Adversarially robust stochastic multi-armed bandits
Julian Zimmert received his Masters degree in Mathematics at the Humboldt University of Berlin and is now a final year PhD student at the University of Copenhagen working under supervision of Yevgeny Seldin. His main area of research is robust algorithms for ranges of environments, in particular algorithms for multi-armed bandits in adversarial and stochastic settings. Recently, he did an internship at DeepMind in the Foundations group of Csaba Szepesvari working on a connection between mirror descent and the information theoretic analysis of Thompson sampling.

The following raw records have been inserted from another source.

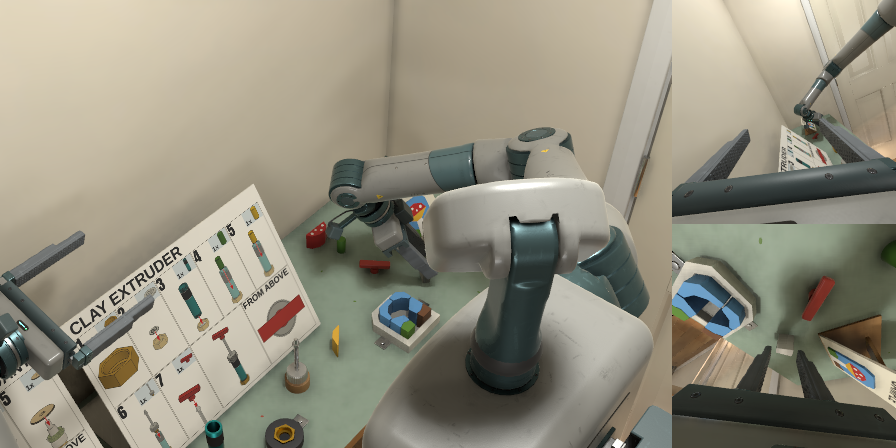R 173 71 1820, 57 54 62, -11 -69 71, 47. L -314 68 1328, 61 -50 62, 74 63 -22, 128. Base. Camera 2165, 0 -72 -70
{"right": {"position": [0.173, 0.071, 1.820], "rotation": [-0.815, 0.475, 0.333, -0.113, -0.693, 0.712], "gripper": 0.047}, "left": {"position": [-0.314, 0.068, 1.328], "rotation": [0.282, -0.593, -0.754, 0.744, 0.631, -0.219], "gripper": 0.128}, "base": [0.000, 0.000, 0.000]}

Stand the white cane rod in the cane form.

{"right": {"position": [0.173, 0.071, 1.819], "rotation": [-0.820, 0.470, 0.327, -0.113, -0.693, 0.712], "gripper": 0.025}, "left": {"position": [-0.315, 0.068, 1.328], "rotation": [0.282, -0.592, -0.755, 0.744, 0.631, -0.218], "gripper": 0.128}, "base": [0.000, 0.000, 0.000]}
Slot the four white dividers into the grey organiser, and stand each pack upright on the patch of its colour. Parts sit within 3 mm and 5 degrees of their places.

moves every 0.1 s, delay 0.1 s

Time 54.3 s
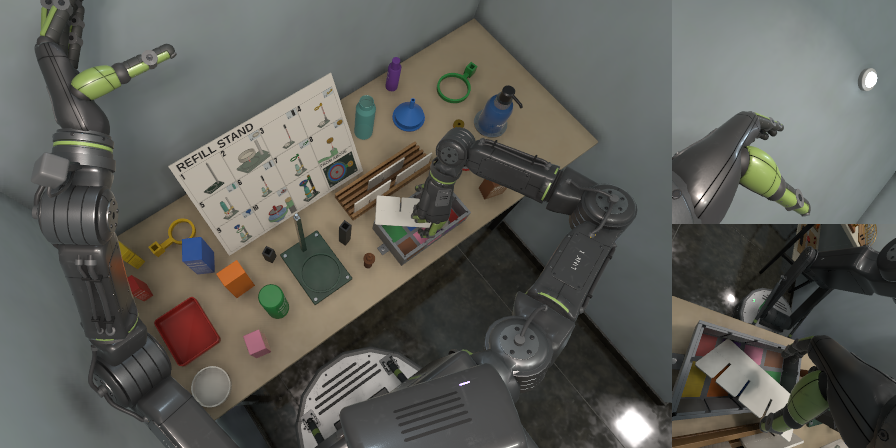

Multi-armed bandits are a popular framework for optimal experimental design with applications in digital advertising and website optimisation. Traditionally, the bandit literature separates between two distinct forms of environments: The stochastic setting assumes that the data is generated by an i.i.d. process, which allows specialised algorithms to learn quickly. At the other extreme, the adversarial setting only assumes boundedness. This makes learning extremely robust, but comes at the cost of significantly slower convergence to the optimal solution. Real world applications are typically somewhere in between. While it might be reasonable to assume the data is close to i.i.d., the distribution might be influenced by hidden confounders or undergo unforeseen changes. Practically this means that stochastic bandit algorithms might fail even to approach a good solution. This poses a serious dilemma to the practitioners. Should one prioritise fast or robust learning? But why not both? This talk presents a recent breakthrough in practical all-purpose algorithms.